To remain in the walled town, the narrator must agree to a violent separation from his shadow, who becomes a separate being living outside the city walls and slowly wasting away. This all sounds pretty Jungian, but the shadow seems to be merely another version of the narrator’s self, neither darker nor lighter, but certainly more amenable to adventure. The narrator describes his shadow as his “consciousness,” and admits: “The town will eventually swallow me. But even if that happens, I don’t care. As long as I’m here, I won’t be lonely. Because in this town I know what I should do, what I ought to do.” A version of his lost love does live there, and he’s able to see her every day, but she doesn’t remember him or their teenage romance. She seems, in fact, incapable of any strong emotion, like everyone else who lives in the walled town.
In both versions of this story, the shadow pleads with the narrator to leave the town, but the narrator is ambivalent. When he does in fact wind up back in the real world, with apparently no time passed, he quits his job on a whim and then, inspired by a dream, takes a new position as head librarian in small town in the mountains. His life there takes on a certain resemblance to his life in the walled town, but with the addition of several Murakamian elements: cats, a friendly ghost, jazz, meal prep, a peculiar boy wearing a Yellow Submarine–themed parka. This period takes up the middle and longest of The City and Its Uncertain Walls’’ three parts, and unlike Murakami’s other works, its approach is leisurely, textured, and much less plot-driven. The mountain town feels real and populated in a way that Murakami’s settings often don’t. The narrator’s life there may be an echo of his time in the walled town, but its differences will prove crucial to the novel’s denouement.
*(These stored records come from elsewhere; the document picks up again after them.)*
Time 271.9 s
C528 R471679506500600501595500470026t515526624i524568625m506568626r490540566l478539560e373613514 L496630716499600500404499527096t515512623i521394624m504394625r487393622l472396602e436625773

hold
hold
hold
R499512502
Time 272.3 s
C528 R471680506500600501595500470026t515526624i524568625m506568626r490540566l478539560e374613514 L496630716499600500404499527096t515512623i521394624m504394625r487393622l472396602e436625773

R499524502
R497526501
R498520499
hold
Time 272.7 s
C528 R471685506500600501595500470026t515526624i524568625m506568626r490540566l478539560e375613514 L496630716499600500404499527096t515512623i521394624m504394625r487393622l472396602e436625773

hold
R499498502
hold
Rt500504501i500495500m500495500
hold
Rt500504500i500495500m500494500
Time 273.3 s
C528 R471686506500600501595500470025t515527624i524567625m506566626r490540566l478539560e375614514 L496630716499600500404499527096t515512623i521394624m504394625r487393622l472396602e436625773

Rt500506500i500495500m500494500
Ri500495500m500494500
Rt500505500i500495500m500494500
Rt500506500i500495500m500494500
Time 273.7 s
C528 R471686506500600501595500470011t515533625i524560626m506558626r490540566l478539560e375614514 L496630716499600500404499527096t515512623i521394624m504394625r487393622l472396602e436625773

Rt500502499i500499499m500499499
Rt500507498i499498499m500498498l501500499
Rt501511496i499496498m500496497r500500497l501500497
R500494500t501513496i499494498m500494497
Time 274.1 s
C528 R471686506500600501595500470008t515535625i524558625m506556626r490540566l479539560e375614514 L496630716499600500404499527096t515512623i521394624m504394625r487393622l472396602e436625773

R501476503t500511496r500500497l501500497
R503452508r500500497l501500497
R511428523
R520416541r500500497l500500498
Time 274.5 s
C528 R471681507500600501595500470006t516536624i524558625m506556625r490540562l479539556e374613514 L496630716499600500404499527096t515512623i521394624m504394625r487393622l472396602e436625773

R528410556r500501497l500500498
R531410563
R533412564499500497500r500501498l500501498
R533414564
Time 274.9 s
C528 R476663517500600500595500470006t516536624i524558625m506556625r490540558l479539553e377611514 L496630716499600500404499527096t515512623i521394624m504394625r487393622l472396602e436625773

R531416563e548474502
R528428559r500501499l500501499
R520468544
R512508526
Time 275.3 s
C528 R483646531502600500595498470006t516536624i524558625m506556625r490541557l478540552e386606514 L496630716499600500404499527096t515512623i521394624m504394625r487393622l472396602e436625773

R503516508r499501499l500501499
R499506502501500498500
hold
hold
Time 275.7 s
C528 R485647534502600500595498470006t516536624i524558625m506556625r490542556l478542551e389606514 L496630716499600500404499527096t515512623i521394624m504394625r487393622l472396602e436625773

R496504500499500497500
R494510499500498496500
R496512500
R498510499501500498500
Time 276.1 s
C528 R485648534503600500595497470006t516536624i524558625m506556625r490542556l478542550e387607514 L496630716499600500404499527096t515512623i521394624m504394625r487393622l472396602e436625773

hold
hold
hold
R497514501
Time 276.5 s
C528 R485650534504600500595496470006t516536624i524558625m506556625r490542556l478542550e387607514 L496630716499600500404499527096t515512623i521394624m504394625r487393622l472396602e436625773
What is the walled town? A prison or a utopia? Life or death? The past or the future? While Hard-Boiled Wonderland seemed most intrigued by a neurotechnological explanation, in The City and Its Uncertain Walls, the town could just as easily represent the writer’s imagination, a place of apparent stasis containing in its library a repository of old but reusable dreams. A scientist built the walled town in Hard Boiled Wonderland, but in The City and Its Uncertain Walls, its creators are two kids in love, who summon it as a rejection of the world they’ve been given. The narrator comes to see it more clearly than any previous Murakami character has, and his deeper understanding appears to be Murakami’s own. Knowing that it has taken the novelist more than four decades to reach this destination only adds to the fulfillment of this final and very welcome arrival.